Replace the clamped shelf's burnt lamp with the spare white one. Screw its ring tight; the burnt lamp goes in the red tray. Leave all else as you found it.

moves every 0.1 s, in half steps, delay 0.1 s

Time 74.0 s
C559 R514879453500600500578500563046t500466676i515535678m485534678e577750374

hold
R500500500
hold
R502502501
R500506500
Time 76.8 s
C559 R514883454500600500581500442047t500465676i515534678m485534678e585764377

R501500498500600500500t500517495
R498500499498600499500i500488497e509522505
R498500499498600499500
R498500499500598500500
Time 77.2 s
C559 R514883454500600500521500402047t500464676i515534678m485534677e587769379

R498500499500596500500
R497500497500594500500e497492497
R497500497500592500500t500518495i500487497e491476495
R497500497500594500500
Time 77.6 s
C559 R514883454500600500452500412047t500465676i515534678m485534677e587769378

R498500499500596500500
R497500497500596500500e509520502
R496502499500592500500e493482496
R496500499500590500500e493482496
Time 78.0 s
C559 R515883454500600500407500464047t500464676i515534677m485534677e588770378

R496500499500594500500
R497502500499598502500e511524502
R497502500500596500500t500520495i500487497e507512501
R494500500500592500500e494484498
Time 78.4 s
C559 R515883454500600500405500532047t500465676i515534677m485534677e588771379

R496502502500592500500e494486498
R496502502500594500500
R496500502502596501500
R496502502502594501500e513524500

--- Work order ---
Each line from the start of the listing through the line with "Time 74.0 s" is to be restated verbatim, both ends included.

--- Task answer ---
Replace the clamped shelf's burnt lamp with the spare white one. Screw its ring tight; the burnt lamp goes in the red tray. Leave all else as you found it.

moves every 0.1 s, in half steps, delay 0.1 s

Time 74.0 s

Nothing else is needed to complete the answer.